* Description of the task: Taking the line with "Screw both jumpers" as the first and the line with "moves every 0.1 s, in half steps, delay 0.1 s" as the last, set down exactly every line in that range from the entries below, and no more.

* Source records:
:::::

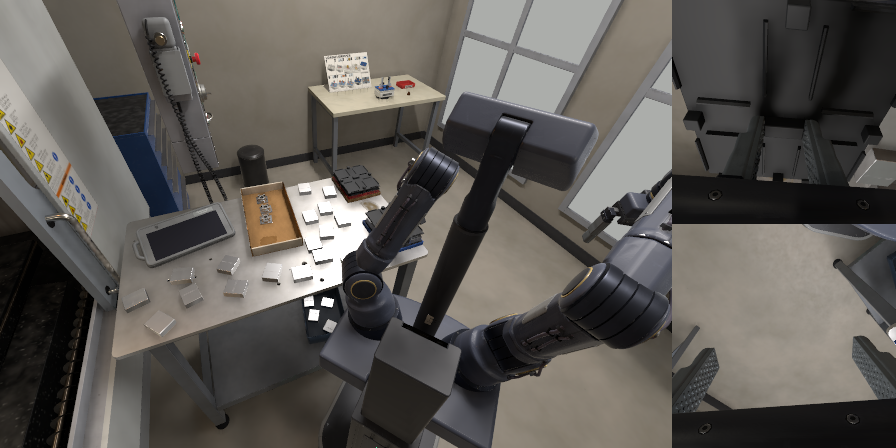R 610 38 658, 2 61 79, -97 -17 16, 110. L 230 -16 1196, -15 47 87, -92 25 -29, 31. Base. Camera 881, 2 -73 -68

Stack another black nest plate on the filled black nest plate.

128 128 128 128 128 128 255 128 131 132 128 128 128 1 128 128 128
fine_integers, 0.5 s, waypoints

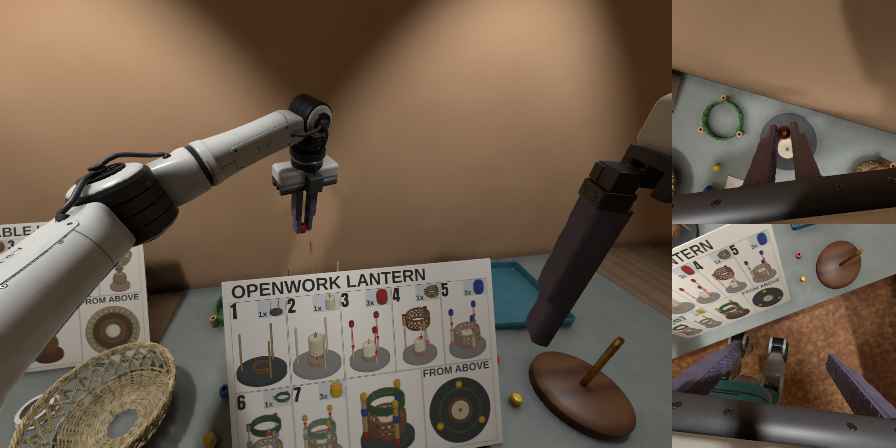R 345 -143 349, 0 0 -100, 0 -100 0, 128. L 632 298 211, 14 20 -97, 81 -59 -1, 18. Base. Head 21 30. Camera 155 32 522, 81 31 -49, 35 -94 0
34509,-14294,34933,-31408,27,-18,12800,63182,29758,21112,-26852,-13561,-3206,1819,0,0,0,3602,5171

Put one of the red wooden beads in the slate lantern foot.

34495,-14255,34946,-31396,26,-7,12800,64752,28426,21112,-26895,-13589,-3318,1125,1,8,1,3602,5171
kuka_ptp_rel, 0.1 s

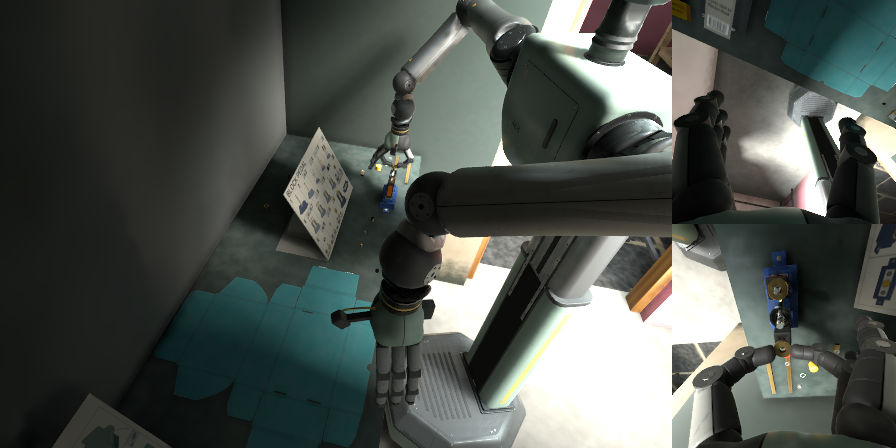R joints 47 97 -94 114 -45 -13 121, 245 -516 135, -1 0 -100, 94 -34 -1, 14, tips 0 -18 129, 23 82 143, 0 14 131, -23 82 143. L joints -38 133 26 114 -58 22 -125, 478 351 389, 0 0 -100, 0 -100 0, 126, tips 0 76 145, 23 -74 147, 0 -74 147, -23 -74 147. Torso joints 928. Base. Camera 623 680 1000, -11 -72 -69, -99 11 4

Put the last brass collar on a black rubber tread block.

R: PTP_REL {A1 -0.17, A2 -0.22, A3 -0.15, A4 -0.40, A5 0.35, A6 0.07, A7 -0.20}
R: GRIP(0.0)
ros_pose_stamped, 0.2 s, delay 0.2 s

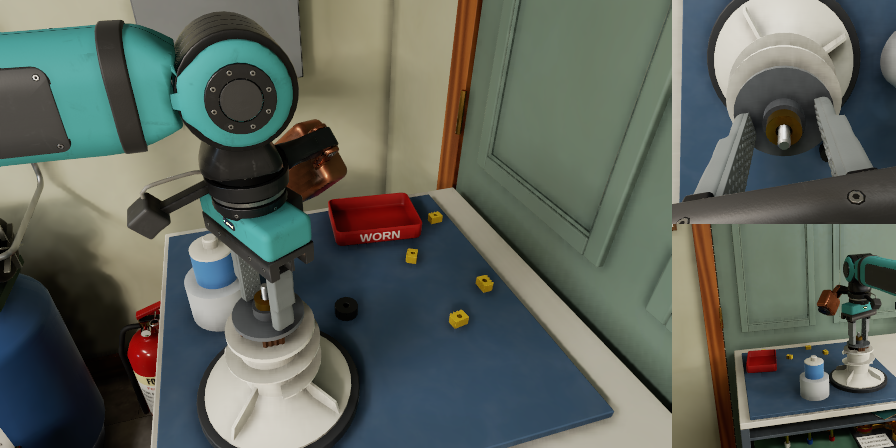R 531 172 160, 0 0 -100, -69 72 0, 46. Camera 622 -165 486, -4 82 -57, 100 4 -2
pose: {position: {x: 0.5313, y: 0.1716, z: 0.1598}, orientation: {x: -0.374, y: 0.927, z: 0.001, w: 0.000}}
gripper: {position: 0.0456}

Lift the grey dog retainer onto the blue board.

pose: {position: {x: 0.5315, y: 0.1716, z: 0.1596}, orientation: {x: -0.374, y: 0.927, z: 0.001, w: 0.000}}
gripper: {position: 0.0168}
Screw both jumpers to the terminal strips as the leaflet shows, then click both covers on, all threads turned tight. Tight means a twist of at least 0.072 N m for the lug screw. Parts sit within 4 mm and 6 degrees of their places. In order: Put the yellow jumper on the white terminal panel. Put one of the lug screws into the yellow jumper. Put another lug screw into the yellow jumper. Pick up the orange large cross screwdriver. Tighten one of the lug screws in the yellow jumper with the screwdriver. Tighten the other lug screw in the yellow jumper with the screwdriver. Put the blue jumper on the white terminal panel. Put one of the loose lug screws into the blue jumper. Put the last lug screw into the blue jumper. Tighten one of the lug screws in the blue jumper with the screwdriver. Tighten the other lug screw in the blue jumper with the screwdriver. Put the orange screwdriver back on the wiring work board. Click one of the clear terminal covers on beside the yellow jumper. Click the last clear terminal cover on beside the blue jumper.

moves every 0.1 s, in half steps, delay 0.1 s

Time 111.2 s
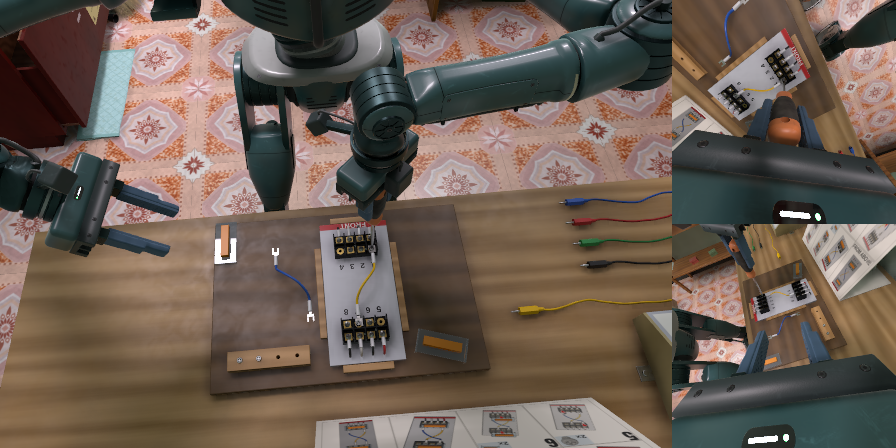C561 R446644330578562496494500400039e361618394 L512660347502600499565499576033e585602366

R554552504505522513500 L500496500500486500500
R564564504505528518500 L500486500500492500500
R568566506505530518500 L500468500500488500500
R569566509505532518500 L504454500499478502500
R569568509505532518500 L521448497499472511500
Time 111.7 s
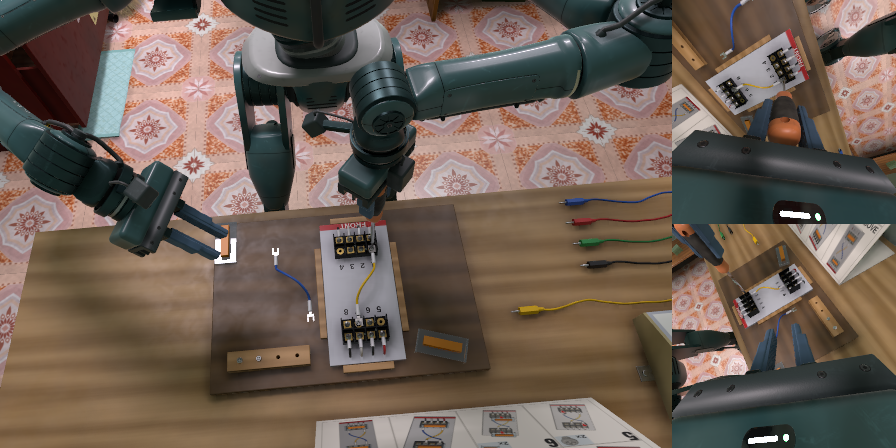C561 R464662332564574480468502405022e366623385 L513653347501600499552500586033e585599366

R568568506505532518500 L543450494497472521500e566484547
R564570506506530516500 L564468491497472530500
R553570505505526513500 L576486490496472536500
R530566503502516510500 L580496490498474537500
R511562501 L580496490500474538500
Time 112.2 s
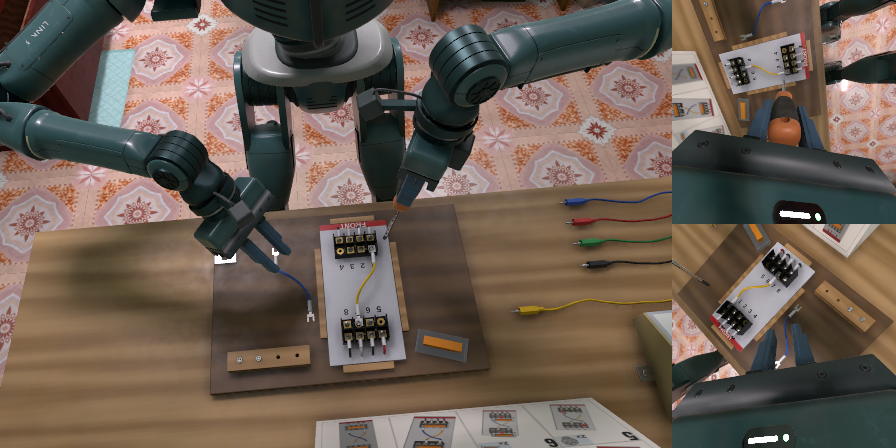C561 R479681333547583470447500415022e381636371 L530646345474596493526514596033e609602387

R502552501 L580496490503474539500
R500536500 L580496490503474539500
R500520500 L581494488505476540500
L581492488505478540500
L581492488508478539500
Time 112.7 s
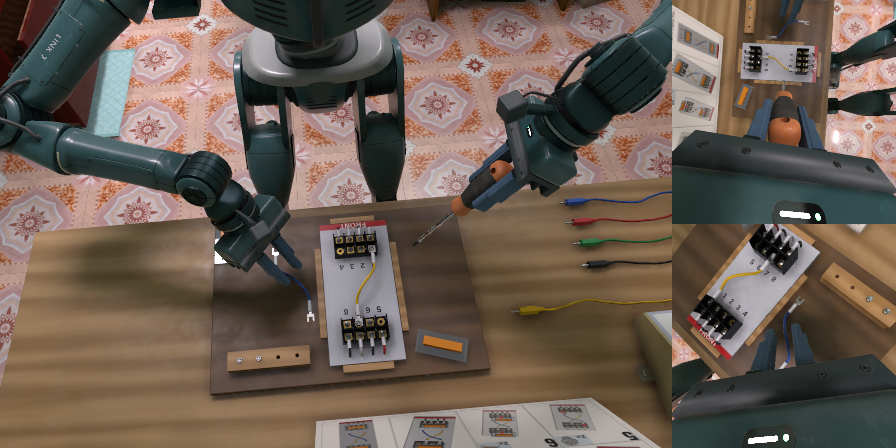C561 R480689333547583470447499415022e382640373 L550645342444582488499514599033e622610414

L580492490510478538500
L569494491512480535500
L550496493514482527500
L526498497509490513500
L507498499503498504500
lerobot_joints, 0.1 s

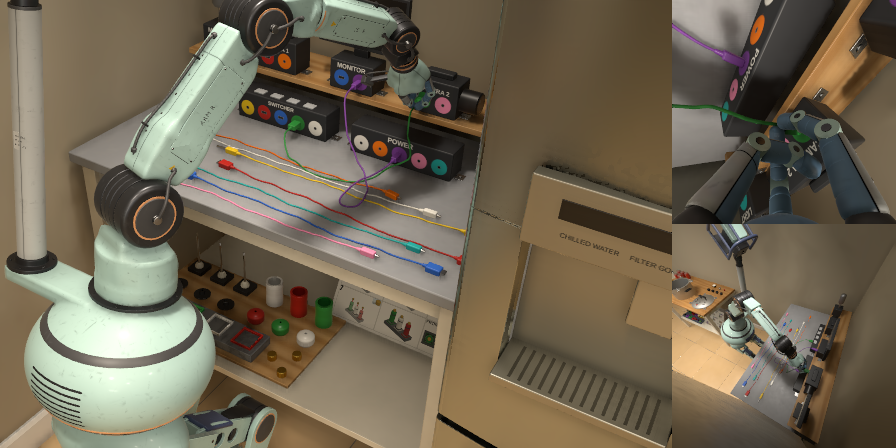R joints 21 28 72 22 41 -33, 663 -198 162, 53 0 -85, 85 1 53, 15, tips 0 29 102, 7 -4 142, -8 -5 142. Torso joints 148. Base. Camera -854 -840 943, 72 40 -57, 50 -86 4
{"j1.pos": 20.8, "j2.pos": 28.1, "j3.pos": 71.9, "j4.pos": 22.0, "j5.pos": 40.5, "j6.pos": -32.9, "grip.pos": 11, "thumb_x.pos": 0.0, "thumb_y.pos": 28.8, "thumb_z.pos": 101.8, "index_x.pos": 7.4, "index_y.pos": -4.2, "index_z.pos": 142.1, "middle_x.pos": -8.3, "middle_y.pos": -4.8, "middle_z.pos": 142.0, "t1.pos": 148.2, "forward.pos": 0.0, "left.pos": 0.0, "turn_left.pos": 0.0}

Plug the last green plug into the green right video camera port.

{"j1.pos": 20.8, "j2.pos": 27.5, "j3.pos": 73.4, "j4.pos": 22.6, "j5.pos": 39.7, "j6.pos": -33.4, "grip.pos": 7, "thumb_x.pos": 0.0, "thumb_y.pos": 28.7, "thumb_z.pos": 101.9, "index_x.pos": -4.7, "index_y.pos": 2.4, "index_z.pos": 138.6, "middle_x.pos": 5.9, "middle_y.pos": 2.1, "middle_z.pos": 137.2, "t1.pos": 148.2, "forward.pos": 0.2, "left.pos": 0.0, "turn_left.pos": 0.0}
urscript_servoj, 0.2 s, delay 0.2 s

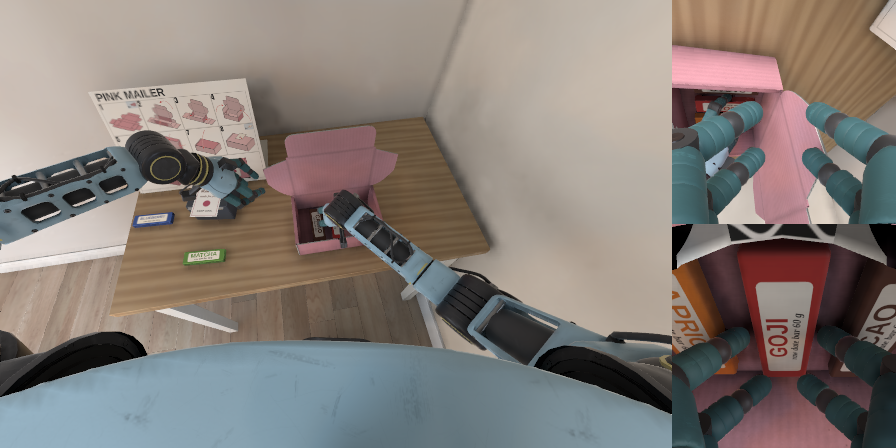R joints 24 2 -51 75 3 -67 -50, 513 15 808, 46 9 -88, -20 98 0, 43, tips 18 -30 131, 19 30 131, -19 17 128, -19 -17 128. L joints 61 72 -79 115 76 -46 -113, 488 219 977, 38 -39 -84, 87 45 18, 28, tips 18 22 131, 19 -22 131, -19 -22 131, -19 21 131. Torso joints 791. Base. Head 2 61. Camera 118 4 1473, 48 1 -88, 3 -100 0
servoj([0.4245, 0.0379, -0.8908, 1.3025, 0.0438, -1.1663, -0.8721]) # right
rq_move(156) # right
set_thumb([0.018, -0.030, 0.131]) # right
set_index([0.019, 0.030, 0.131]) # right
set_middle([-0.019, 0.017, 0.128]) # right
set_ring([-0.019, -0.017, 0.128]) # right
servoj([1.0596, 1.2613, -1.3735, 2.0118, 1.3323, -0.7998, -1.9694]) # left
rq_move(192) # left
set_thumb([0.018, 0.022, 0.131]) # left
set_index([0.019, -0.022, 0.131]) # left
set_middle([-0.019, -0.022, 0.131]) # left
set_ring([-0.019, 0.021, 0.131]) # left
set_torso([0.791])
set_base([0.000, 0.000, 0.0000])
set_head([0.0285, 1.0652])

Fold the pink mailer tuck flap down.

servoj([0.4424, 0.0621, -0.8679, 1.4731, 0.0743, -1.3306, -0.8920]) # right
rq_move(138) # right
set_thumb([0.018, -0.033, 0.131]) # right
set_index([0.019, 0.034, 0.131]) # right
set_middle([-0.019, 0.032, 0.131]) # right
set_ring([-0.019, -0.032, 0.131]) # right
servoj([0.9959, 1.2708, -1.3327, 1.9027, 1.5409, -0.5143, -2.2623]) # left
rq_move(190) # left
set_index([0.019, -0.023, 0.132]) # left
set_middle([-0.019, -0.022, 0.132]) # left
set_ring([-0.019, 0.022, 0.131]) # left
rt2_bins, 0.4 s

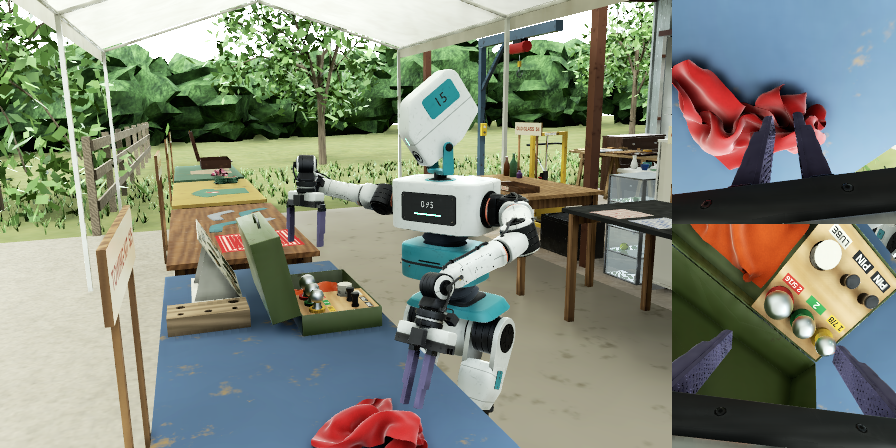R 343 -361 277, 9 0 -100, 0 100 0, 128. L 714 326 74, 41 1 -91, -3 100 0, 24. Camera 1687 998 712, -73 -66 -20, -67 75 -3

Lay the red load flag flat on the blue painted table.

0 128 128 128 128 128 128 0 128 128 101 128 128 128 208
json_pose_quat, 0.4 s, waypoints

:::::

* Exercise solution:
Screw both jumpers to the terminal strips as the leaflet shows, then click both covers on, all threads turned tight. Tight means a twist of at least 0.072 N m for the lug screw. Parts sit within 4 mm and 6 degrees of their places. In order: Put the yellow jumper on the white terminal panel. Put one of the lug screws into the yellow jumper. Put another lug screw into the yellow jumper. Pick up the orange large cross screwdriver. Tighten one of the lug screws in the yellow jumper with the screwdriver. Tighten the other lug screw in the yellow jumper with the screwdriver. Put the blue jumper on the white terminal panel. Put one of the loose lug screws into the blue jumper. Put the last lug screw into the blue jumper. Tighten one of the lug screws in the blue jumper with the screwdriver. Tighten the other lug screw in the blue jumper with the screwdriver. Put the orange screwdriver back on the wiring work board. Click one of the clear terminal covers on beside the yellow jumper. Click the last clear terminal cover on beside the blue jumper.

moves every 0.1 s, in half steps, delay 0.1 s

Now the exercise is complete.